Понимание выступает необходимым условием толерантности по отношению к системе ценностей, носителем которой выступает, в частном случае, человек, в общем, социальная группа. Со своей стороны, ментальная толерантность является одной из предпосылок понимания на том основании, что каждая культура существует как аксиологическая система, ценности которой являются в то же время и индивидуальными ценностями. «Культура, – полагал М. К. Мамардашвили, – не совокупность… готовых ценностей и продуктов, лишь ждущих потребления или осознания. Это – способность и усилие человека быть, владение живыми различиями, непрерывно, снова и снова возобновляемое и расширяемое»[12]. Л. С. Выготский, описывая развитие психики как процесс освоения человеком ценностей культуры и цивилизации, различал «натуральные», данные природой психические функции и функции «культурные», приобретённые в результате интериоризации, усвоения культурных ценностей. Понимание, в этом смысле, это бытие в культуре, переживаемое духовное состояние, основной человеческий феномен. Его прагматическое назначение состоит, в том числе, в поддержании подвижной взаимосвязи с ментальной толерантностью. При разрушении этой взаимосвязи утрачивается как понимание, так и терпимость.
В образовательной и научной деятельности понимание обуславливается проникновением в систему ценностей другого и всегда с ней сопряжено, ведь в любом тексте – понятии, обычае, артефакте, природном законе или явлении, который мы стремимся понять, заключены моральные, политические, религиозно-нравственные – одним словом, мировоззренческие приоритеты. «Нашему бытию /послушно/ принадлежит то, что мы всегда движемся в определённом понимании бытия», – с этого В. Бимель начинает изложение фундаментальной онтологии М. Хайдеггера[13]. Можно сказать, что система ценностей воплощена, экстериоризована в человеческой деятельности, к которой возникает терпимое или нетерпимое отношение со стороны социокультурного окружения. Взаимообусловленность понимания и ментальной толерантности носит характер диалога культур и исключает иллюзию того, что можно ничего не понимать, но относиться терпимо, уважать. Отношения между людьми имеют свои основания не в знании, как отмечал Г.-Г. Гадамер, а в готовности к герменевтическому опыту, или, иными словами, в готовности к пониманию. Говоря метафорически, понимание возникает как разрешение присущей индивиду «онтологической муки», как феноменальное обнаружение его «скрытой веры», «состояния души». Другой неизменно сопутствующей стороной этого разрешения будет объективация «состояния души» во внешней предметной деятельности – в приятии или неприятии тех или иных образцов жизни, деятельности и поведения, а значит, той или иной концептуальной картины действительности. Это значит, что понимание и толерантность выступают как культурно взаимосвязанные полюса «онтологической муки» субъекта, онтологически укоренённые феномены философской веры.

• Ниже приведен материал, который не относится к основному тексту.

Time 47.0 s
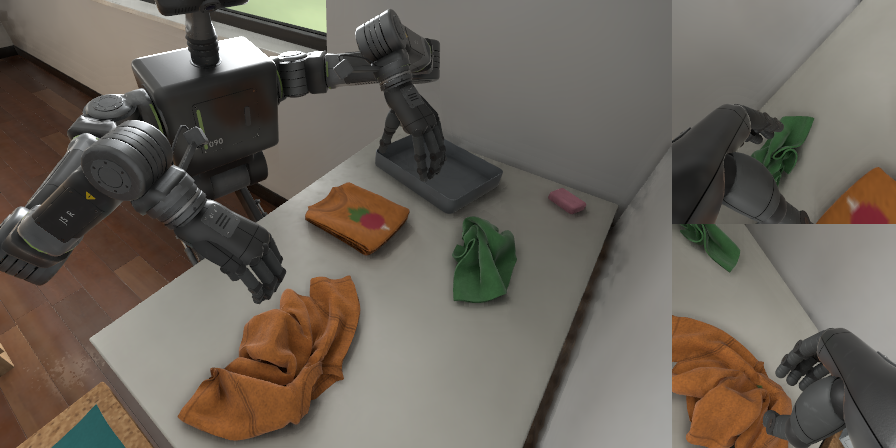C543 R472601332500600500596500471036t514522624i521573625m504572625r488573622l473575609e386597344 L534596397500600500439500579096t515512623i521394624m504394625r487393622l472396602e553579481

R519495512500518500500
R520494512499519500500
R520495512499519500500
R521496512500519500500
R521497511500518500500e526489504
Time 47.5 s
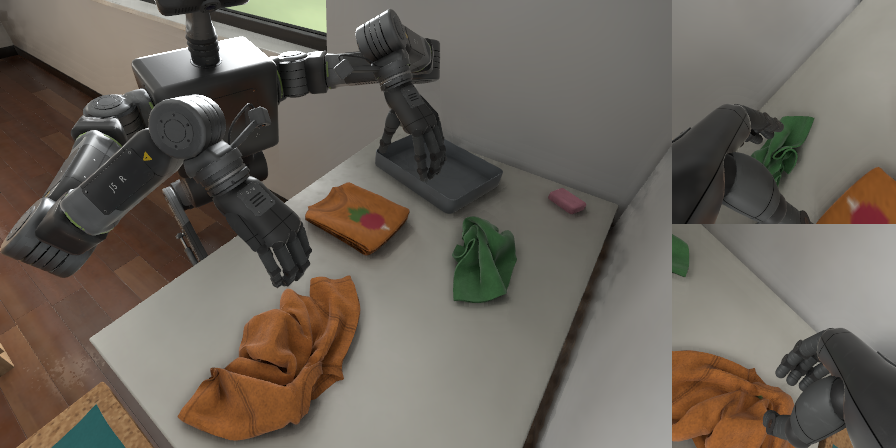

Понимание, таким образом, осуществляет трансляцию не всегда чётко осознаваемой отправной точки, «ядра» деятельности – её системно-ценностного смысла, этической цели, направленности на результат. По мысли американского философа Д. Дэвидсона, общность убеждений нужна как базис коммуникации и понимания. Философствование, выявляющее эту общность, проясняет смысл деятельности и освобождает рефлексию из пут вещных гипостазированных представлений. Только тогда мы осознаём всё, что прежде полагали существующим в действительности, объектами самими по себе, как наше знание о своей деятельности, осознаём также и то, что референция входит в наши намерения как их неотъемлемый компонент. «Даже наши изначальные объекты – тела – уже являются теоретическими», – подчёркивает У. Куайн[14], а значит, мы говорим о них на определённых онтологических языках, заведомо содержащих в себе семантические, синтаксические и прагматические предпочтения и доминанты.

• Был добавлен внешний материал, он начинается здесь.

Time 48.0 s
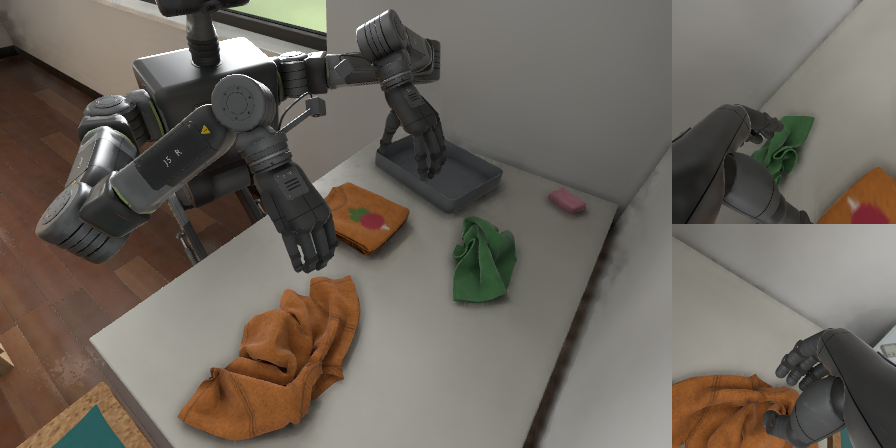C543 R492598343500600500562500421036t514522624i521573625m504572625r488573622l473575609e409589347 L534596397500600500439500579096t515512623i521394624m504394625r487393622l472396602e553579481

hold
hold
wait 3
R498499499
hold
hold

Что может быть прагматически более значимо, чем понимание? Аристотель полагал не требующим доказательств, что к знанию люди стали стремиться ради понимания, а не ради конкретной пользы. Ф. Шеллинг уверял, что «…философия есть философия лишь для того, чтобы обрести общее понимание, убеждённость в своей правоте и тем самым общее одобрение, и каждый, кто создаёт философскую систему, претендует на это»[15]. Надындивидуальная природа понимания как предмета онтологии, порождённого системно-ценностным историко-культурным окружением, обуславливает практическую значимость понимания в достижении инвариантности ключевых определений языковой картины мира и тем самым необходимую роль понимания в формировании толерантного нравственного сознания, без которого невозможно не только образование, но и наука. И наоборот: реализация понимания на индивиде или группе людей, личностная интерпретация понятий той или иной аксиологической системы есть следствие «доброй воли» – ментальной толерантности самого субъекта.
[1] Гейзенберг В. Что такое «понимание» в теоретической физике? // «Природа». – 1971. – № 4. – С. 75–77.
[2] Лотман Ю. М. Внутри мыслящих миров // Ю. М. Лотман. Семиосфера. – СПб.: Искусство–СПБ, 2004. – С. 151.
[3] Там же. С. 160.
[4] Там же. С. 151.
[5] Патнэм Х. Разум, истина и история. – М.: Праксис, 2002. – С. 34–35.
[6] Щедровицкий Г. П. Рефлексия // Г. П. Щедровицкий. Избранные труды. – М.: Школа Культурной Политики, 1995. – С. 492.
[7] Рикёр П. Что меня занимает последние 30 лет // П. Рикёр. Герменевтика. Этика. Политика. – М.: Kami, 1995. – С. 74.
[8] Там же. С. 75.
[9] Гадамер Г.-Г. О круге понимания // Г.-Г. Гадамер. Актуальность прекрасного. – М.: Искусство, 1991. – С. 73.
[10] Там же.
[11] См.: Донских О. А. Метафизика в поэзии // История и теория культуры в вузовском образовании. Межвузовский сборник научных трудов. – Новосибирск: НГУ. – 2004. – Вып. 2. – С. 23.
[12] Мамардашвили М. К. Если осмелиться быть // М. Мамардашвили. Как я понимаю философию. – М.: Прогресс, 1992. – С. 189.
[13] См.: Бимель В. Мартин Хайдеггер сам о себе. – Челябинск: Урал Ltd, 1998. – С. 66.
[14] Куайн У. Вещи и их место в теориях // Аналитическая философия: становление и развитие. – М.: Дом интеллектуальной книги; Прогресс-Традиция, 1998. – С. 340.
[15] Шеллинг Ф. Соч. В 2 т. – Т. II. – М.: Мысль, 1987–1989. – С. 494.